Burkina : Les autorités coutumières et la FAIB apportent leur contribution à la future loi sur les libertés religieuses

La Commission des affaires générales, institutionnelles et des droits humains (CAGIDH) poursuit l’examen du projet de loi portant libertés religieuses au Burkina Faso. Après la phase d’appropriation du texte, les députés ont entamé, ce jeudi 11 juin 2026, les auditions des acteurs concernés afin de recueillir leurs observations et propositions. Pour ouvrir cette série de consultations, le Conseil supérieur de la chefferie coutumière et traditionnelle ainsi que la Fédération des associations islamiques du Burkina Faso (FAIB) ont été entendus.
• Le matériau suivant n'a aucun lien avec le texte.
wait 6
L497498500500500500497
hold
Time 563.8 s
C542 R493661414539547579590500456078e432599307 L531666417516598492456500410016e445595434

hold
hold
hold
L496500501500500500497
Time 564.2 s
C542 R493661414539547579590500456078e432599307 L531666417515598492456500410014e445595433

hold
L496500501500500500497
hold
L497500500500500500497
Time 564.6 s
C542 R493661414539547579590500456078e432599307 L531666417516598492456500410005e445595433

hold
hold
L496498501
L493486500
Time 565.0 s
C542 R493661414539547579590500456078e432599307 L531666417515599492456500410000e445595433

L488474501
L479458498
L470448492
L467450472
Les représentants de la chefferie coutumière ont salué une initiative qu’ils considèrent comme une avancée majeure pour le pays. Selon eux, ce projet de loi offrira à l’État un cadre juridique spécifique et adapté pour mieux encadrer l’exercice des libertés religieuses tout en consolidant les bases du vivre-ensemble et de la cohésion sociale. Au-delà de leur adhésion au projet, les garants de la tradition ont formulé plusieurs observations et recommandations destinées à améliorer le contenu de la future loi.
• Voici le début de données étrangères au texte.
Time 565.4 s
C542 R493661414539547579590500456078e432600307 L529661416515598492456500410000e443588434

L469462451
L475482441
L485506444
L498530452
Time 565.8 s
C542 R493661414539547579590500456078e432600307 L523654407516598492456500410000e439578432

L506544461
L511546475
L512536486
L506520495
Ils ont notamment insisté sur la nécessité de sa large vulgarisation après son adoption. À leurs yeux, un texte juridique, aussi pertinent soit-il, ne peut produire pleinement ses effets s’il demeure méconnu des populations. Ils ont ainsi plaidé pour des campagnes d’information et de sensibilisation capables de toucher les citoyens jusque dans les localités les plus reculées. La Fédération des associations islamiques du Burkina Faso (FAIB) a, pour sa part, soumis une analyse approfondie du projet de loi aux députés. Tout en saluant l’initiative, la faîtière islamique a procédé à une lecture minutieuse de l’ensemble des dispositions proposées.
Plusieurs suggestions de reformulation, amendements et propositions d’ajouts d’alinéas ont ainsi été formulés afin de renforcer certaines dispositions du texte. Pour la FAIB, ces contributions visent à mieux garantir l’exercice du culte et à permettre à la communauté musulmane de vivre pleinement sa foi dans le respect des principes islamiques et des lois de la République. La Fédération a exprimé le souhait que ces observations techniques soient prises en compte dans la rédaction finale du document. La qualité du travail présenté par la FAIB a été saluée par la présidente de la CAGIDH, Lynda Gladys Kandolo/Ouedraogo, qui a relevé le sérieux et la profondeur des analyses soumises à la Commission.